When Discovery becomes Repeatable

Learn Data Science
Teradata Employee

When Discovery becomes Repeatable:     Given a real world scenario:  A team of data scientists worked with the business to discover patterns of behavior related to churn along one of its subscription based product lines.  They were given eight weeks to show if they could do it or not.  If not, on to the next problem or the drawing board.

They collected data from three sources(data acquisition), applied some transformations to the data in preparation for analytics (data preparation), they built a churn prediction model using analytics (analytics), and then present their findings to the business through visualizations and churning customer lists(Visualization and Information Delivery).  They test the model for several months and sure enough by making some business adjustments to service center operations and other customer interfacing systems they save the organization two million dollars by retaining high quality customers.   The system was build using the standard ‘Discovery Process.’  They were so successful that they were then tasked to turn over requirements to make that operation repeatable.
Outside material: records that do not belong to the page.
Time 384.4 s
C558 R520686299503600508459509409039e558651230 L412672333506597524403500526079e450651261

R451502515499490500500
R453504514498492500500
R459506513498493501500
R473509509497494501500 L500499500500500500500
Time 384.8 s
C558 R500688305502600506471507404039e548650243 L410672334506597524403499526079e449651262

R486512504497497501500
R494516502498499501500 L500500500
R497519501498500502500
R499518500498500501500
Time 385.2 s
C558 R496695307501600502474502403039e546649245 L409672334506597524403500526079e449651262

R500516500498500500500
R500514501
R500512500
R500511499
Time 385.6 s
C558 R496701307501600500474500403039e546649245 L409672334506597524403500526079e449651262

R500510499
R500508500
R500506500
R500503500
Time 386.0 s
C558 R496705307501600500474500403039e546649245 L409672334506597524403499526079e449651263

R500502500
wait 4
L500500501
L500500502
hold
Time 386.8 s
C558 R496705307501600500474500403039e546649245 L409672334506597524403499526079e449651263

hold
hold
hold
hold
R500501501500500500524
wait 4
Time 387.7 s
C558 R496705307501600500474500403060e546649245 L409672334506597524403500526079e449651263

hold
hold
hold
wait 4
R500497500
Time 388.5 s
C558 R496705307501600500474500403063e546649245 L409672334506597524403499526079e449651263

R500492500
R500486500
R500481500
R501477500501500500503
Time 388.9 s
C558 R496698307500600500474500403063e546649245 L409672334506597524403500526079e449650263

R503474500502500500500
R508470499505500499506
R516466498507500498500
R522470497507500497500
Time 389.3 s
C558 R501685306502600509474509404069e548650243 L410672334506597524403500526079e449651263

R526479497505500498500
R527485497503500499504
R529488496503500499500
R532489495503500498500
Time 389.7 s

Let’s frame this activity properly.  Someone had an idea, what if we could bring together a set of customer information from a variety of sources and channels and identify a list of customers that could be on the path to churn.  What we are not doing is: being burdened by process, project approvals, paperwork, and standards and procedures.  We also have a discovery environment in place to support massive and rapid data collection and analytical application development.  We aren’t concerned with project management, timelines, standards, naming conventions and other internal teams.  The leadership of the organization is behind them because they hope to raise revenue and lower costs by retaining customers.  So cooperation from data source owners is not a problem.  Leadership is also stressing that the business work with the data team to understand how to operationalize findings. 

Conclusion:  The organization is behind the team, they have the equipment, and commodity based data science talent around ANSI SQL.  The business is willing to share data and operationalize findings.  They are successful and then asked to make it repeatable, reliable, and it is expected to produce outputs at the end of every month.  This is no longer an ad-hoc project but is now a repeatable project, with deadlines and deliverables, and is now business critical.  It will become production.

Now that this is production we need to wrap all the traditional software project methodologies, standards, practices, and other Information Technology governance practices.

We also have to consider investing in a new environment for ‘Product Discovery’ or other options.  As mentioned in the previous section in this document, production environments are not best suited for ad-hoc activities like ones supported in a discovery environment.  Discovery is just one operationalized discovery project that will be implemented so it might make sense for now to add capacity instead of investing in a new environment.